HTTPS is a powerful technology for helping secure the web; all websites should be using it for all traffic.

If you’re not comfortable with nitty-gritty detail, stop reading here. If your takeaway upon reading the rest of this post is “HTTPS doesn’t solve anything, so don’t bother using it!” you are mistaken, and you should reread the post until you understand why.

There are limits to the benefits HTTPS provides, even when deployed properly. This post explores those limits. Tl;dr: HTTPS is a necessary condition for secure browsing, but it is not a sufficient condition.

Deployment Limitations

HTTPS only works if you use it.

In practice, the most common “exploit against HTTPS” is failing to use it everywhere.

Specify HTTPS:// on every URL, including URLs in documentation, email, advertisements, and everything else. Use Strict-Transport-Security (preload!) and Content-Security-Policy’s Upgrade-Insecure-Requests directive (and optionally Block-All-Mixed-Content) to help mitigate failures to properly set URLs to HTTPS.

Mixed Content – By default, browsers will block non-secure scripts and CSS (called “Active Mixed Content”) from secure pages. However, images and other “Passive Mixed Content” are requested and displayed; the page’s lock icon is silently hiddenUpdate: As of 2020, Chromium-based browsers will auto-upgrade passive mixed content to HTTPS.

Non-secure Links – While browsers have special code to deal with Active and Passive mixed content, most browsers do nothing at all for Latent Mixed Content, where a secure page contains a link to a non-secure resource. Email trackers are the worst.

Privacy Limitations

SNI / IP-Address – When you connect to a server over HTTPS, the URL you’re requesting is encrypted and invisible to network observers. However, observers can see both the IP address you’re connecting to, and the hostname you’re requesting on that server (via the Server Name Indication ClientHello extension).

TLS 1.3 proposes a means of SNI-encryption (Encrypted Client Hello), but (unless you’re using something like Tor) an observer is likely to be able to guess which server you’re visiting using only the target IP address. In most cases, a network observer will also see the plaintext of the hostname when your client looks up its IP address via the DNS protocol (unless you’re using DNS over HTTPS).

image

Data Length – When you connect to a server over HTTPS, the data you send and receive is encrypted. However, in the majority of cases, no attempt is made to mask the length of data sent or received, meaning that an attacker with knowledge of the site may be able to determine what content you’re browsing on that site. Protocols like HTTP/2 offer built-in options to generate padding frames to mask payload length, and sites can undertake efforts (Twitter manually pads avatar graphics to fixed byte lengths) to help protect privacy. More generally, traffic analysis attacks make use of numerous characteristics of your traffic to attempt to determine what you’re up to; these are used by real-world attackers like the Great Firewall of China. Attacks like BREACH make use of the fact that when compression is in use, leaking just the size of data can also reveal the content of the data; mitigations are non-trivial.
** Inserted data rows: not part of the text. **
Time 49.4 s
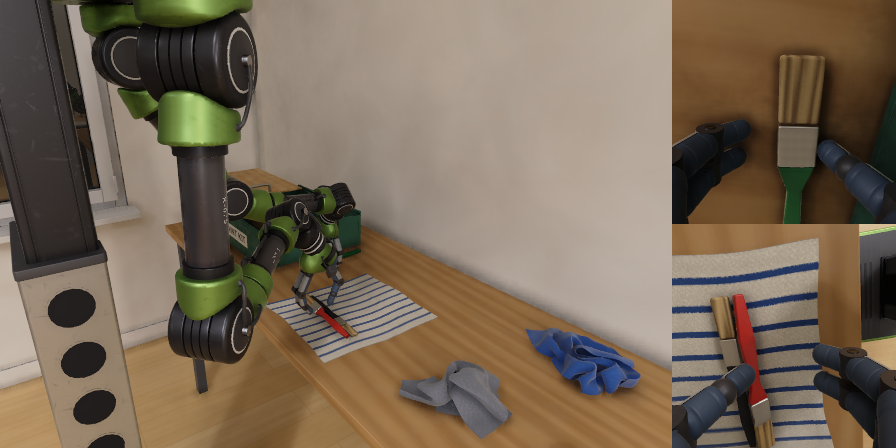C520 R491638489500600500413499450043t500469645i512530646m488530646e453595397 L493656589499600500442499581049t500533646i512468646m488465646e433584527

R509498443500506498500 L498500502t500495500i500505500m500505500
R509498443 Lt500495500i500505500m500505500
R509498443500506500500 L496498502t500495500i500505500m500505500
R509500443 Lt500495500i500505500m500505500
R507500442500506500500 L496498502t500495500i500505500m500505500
Ticket Linking – TLS tickets can be used to identify the client. (Addressed in TLS1.3)

Referer Header – By default, browsers send a page’s URL via the Referer header (also exposed as the document.referrer DOM property) when navigating or making resource requests from one HTTPS site to another. HTTPS sites wishing to control leakage of their URLs should use Referrer PolicyUpdate: In 2020, major browsers started reducing this leakage by default; Referrer Policy can still be used to enable it or remove it entirely.
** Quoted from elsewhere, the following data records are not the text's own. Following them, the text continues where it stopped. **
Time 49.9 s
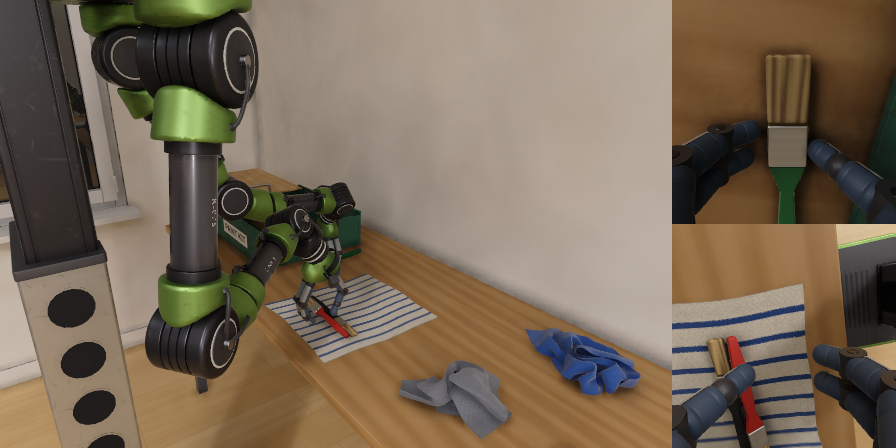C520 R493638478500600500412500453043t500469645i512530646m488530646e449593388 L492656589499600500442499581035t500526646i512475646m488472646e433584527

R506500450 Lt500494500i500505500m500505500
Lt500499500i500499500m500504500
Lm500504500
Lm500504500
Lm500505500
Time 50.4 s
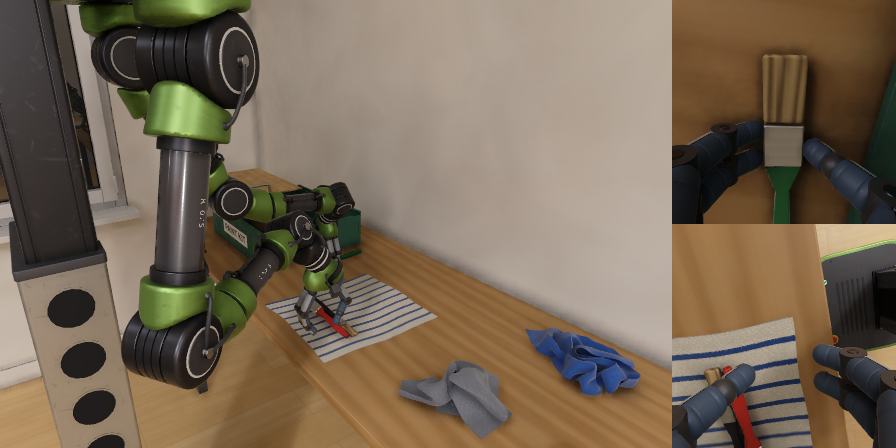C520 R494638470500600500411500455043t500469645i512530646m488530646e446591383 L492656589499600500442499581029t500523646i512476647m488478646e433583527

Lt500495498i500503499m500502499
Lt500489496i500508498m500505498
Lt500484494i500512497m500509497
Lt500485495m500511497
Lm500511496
Server Identity Limitations

Certificate Verification – During the HTTPS handshake, the server proves its identity by presenting a certificate. Most certificates these days are issued after what’s called “Domain Validation”, a process by which the requestor proves that they are in control of the domain name listed in the certificate.
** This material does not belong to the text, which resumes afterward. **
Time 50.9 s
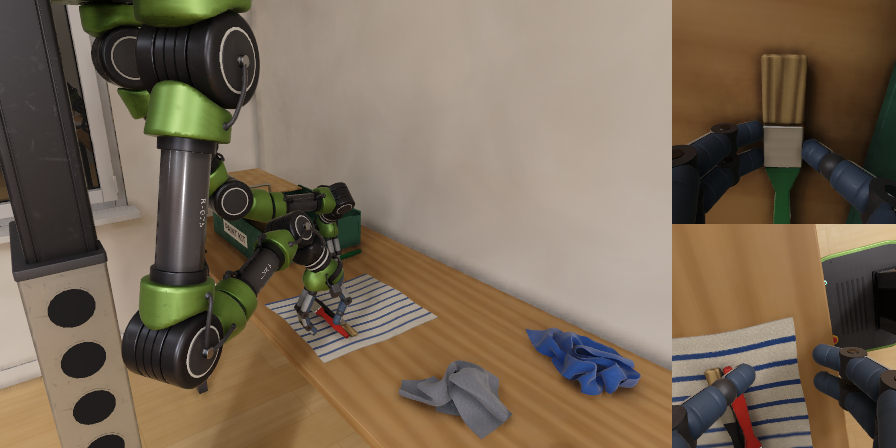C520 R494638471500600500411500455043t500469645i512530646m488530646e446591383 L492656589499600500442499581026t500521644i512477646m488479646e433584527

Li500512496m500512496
This means, however, that a bad guy can usually easily get a certificate for a domain name that “looks like” a legitimate site. While an attacker shouldn’t be able to get a certificate for https://paypal.com, there’s little to stop them from getting a certificate for https://paypal.co.com. Bad guys abuse this.

Some sites try to help users notice illegitimate sites by deploying Extended Validation (EV) certificates and relying upon users to notice if the site they’re visiting has not undergone that higher-level of vetting. Sadly, a number of product decisions and abysmal real-world deployment choices mean that EV certificates are of questionable value in the real-world, and the UI has been almost completely removed from most browsers.

Most often, attackers rely on the fact that users don’t understand URLs at all, and are willing to enter their data into any page containing the expected logos:

image

One Hop – TLS often protects traffic for only one “hop.” For instance, when you connect to my https://fiddlerbook.com, you’ll see that it’s using HTTPS. Hooray!

What you didn’t know is that this domain is fronted by Cloudflare CDN’s free tier. While your communication with the Content Delivery Network is secure, the request from the CDN to my server (http://fiddlerbook.com) is over plain HTTP because my server doesn’t have a valid certificate[1]. A well-positioned attacker could interfere with your connection to the backend site by abusing that non-secure hop. Overall, using Cloudflare for HTTPS fronting improves security in my site’s scenario (protecting against some attackers), but browser UI limits mean that the protection probably isn’t as good as you expected. Here’s a nice video on this.

Multi-hop scenarios exist beyond CDNs; for instance, a HTTPS server might pull in a HTTP web service or use a non-secure connection to a remote database on the backend.

DOM Mixing – When you establish a connection to https://example.com, you can have a level of confidence that the top-level page was delivered unmolested from the example.com server. However, returned HTML pages often pull in third-party resources from other servers, whose certificates are typically not user-visible. This is especially interesting in cases where the top-level page has an EV certificate (“lighting up the green bar”), but scripts or other resources are pulled from a third-party with a domain-validated certificate.

Sadly, in many cases, third-parties are not worthy of the high-level of trust they are granted by inclusion in a first-party page.

Server Compromise – HTTPS only aims to protect the bytes in transit. If a server has been compromised due to a bug or a configuration error, HTTPS does not help (and might even hinder detection of the compromised content, in environments where HTTP traffic is scanned for malware by gateway appliances, for instance). HTTPS does not stop malware.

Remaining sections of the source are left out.